The researchers are working on a computational model that would allow them to look at the structures of the compound bound to the enzyme to try to understand why it’s active. They think they can use what they learn to design better molecules. The computational model gives them the ability to look at the protein, and through calculation, design molecules that might fit into the binding site.

“The molecules we’ve uncovered with this approach are not easy to build so you really want to have an idea that there’s a likelihood of success before you go in the lab and spend all that time building the molecule,” Whitehead said.

Whitehead said the idea behind the compounds is not to kill the bacteria but to prevent them from going after their preferred energy source so it reduces their competitive advantage.

“The idea is to find a way to inhibit the growth of that particular bacteria among all the other bacteria in the gut. Can we selectively target a particular bacteria that’s expressing a toxin that might lead to colon cancer, and can we use this important metabolic pathway that they rely on to hamper its growth?”

Drug detection

Research by Chris Chouinard, an assistant professor in the Clemson Department of Chemistry, could make it more difficult for athletes to get away with doping and make it easier for medical personnel to identify fentanyl derivatives and other substances such as xylazine. Chouinard and his group develop new mass spectrometry technology and methods. 

“A lot of people have heard of mass spectrometry from television shows like ‘CSI,’” Chouinard said. “It is one of the most powerful analytical techniques we have, and it’s at the core of what my group does.”

Chouinard said there was a big paradigm shift in the way testing was done for performance-enhancing drugs when the Olympics were held in Los Angeles in 1984. The first World Anti-Doping Agency-accredited lab in the U.S. was created and marked the first time mass spectrometry was routinely used for testing, he said.

“One of the problems in anti-doping — and now it’s a problem in these drugs like fentanyl — is that they are created illicitly and get into the black market.
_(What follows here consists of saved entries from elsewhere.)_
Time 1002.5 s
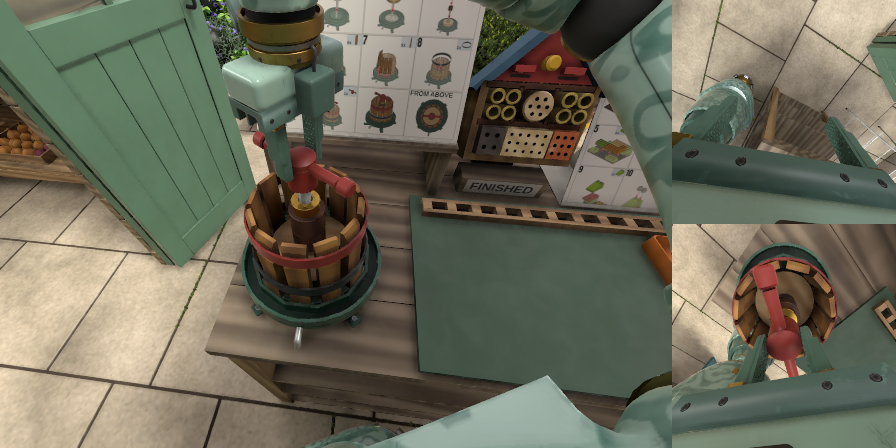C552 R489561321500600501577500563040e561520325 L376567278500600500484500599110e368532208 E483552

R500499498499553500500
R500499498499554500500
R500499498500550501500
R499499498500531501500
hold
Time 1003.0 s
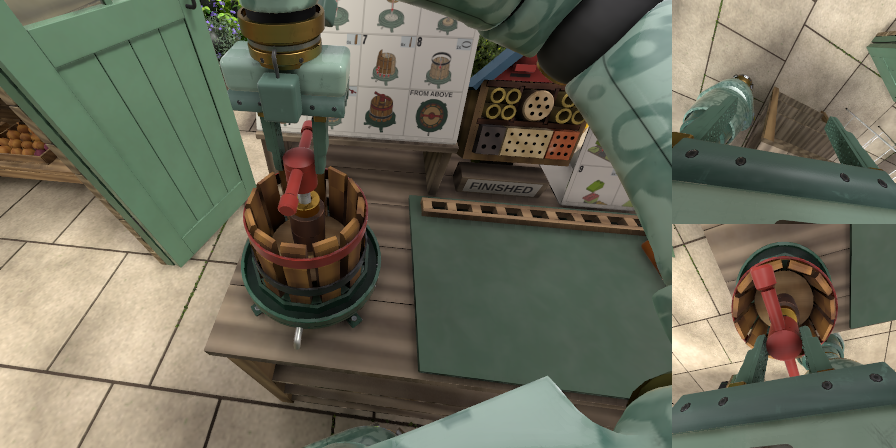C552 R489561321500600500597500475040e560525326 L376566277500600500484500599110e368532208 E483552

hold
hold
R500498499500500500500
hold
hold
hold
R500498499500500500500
It takes us a long time to catch up, to be able to develop new methods, to figure out what these new drugs are,” Chouinard said. 

Performance-enhancing drugs and fentanyl present two different problems.

Hidden in plain sight

The manufacturers of anabolic steroids try to “hide them in plain sight” by making them look similar to compounds found in the body naturally, such as testosterone. Testers can overcome that by coupling mass spectrometry with new analytical methods such as ion mobility spectrometry, which provides more information about the structure of a molecule.
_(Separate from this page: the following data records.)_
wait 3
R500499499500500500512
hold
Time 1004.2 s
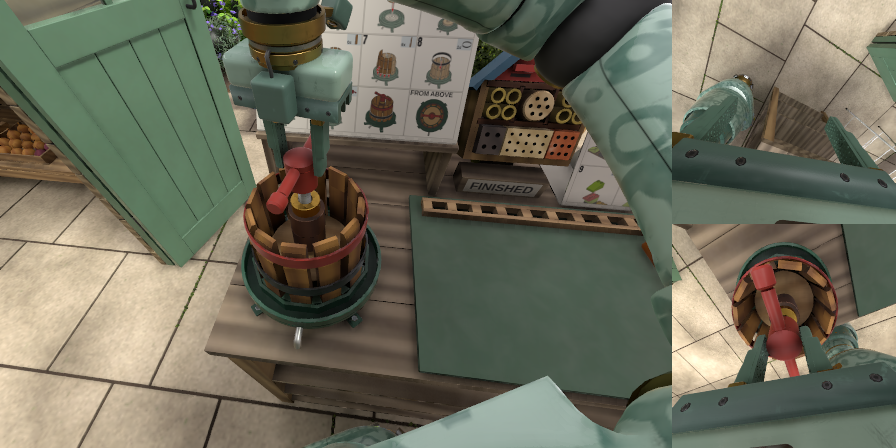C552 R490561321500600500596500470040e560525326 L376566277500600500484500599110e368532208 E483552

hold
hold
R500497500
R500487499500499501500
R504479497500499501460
The same methods can be used to identify fentanyl derivatives, which can be 10 to 100 times more potent than fentanyl. Different compounds act differently in the body and can require different treatments.
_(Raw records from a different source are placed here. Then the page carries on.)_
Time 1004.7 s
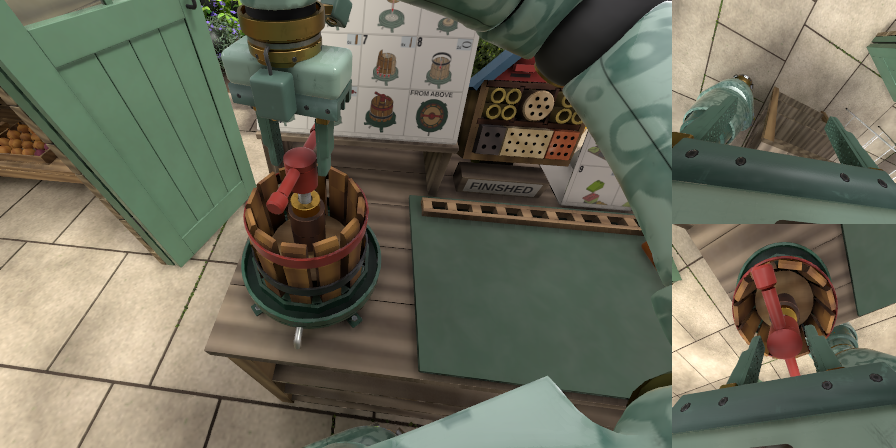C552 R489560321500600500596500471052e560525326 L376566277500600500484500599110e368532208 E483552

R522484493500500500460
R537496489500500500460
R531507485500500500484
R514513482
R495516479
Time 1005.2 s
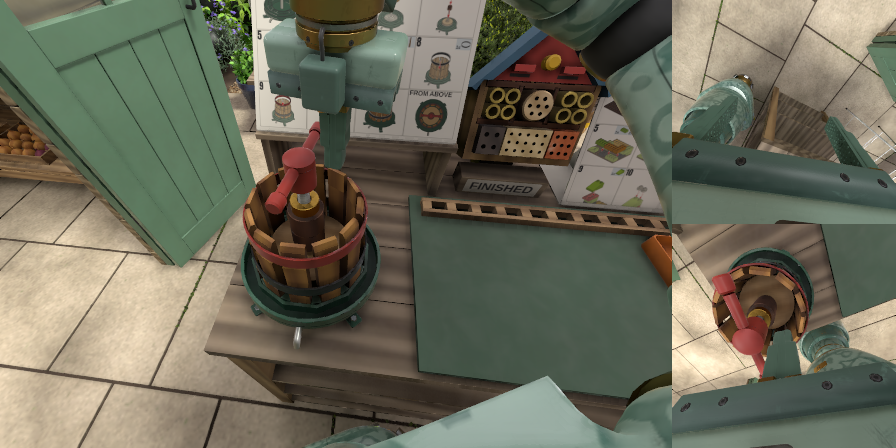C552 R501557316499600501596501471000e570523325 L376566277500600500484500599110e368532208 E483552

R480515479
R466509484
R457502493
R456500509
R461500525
For instance, xylazine is being laced into recreational drugs the way fentanyl is. But it’s not considered an opioid because it doesn’t act on the same receptors in the body. Naloxone, which is the most common treatment for an opioid overdose, goes after the same receptors as fentanyl does so fentanyl doesn’t work. But xylazine operates on different receptors. 

He said developing tests that can more accurately identify the drugs people ingest could ultimately mean better treatments or countermeasures.

“It all comes back to improving human health through developing novel technology,” he said.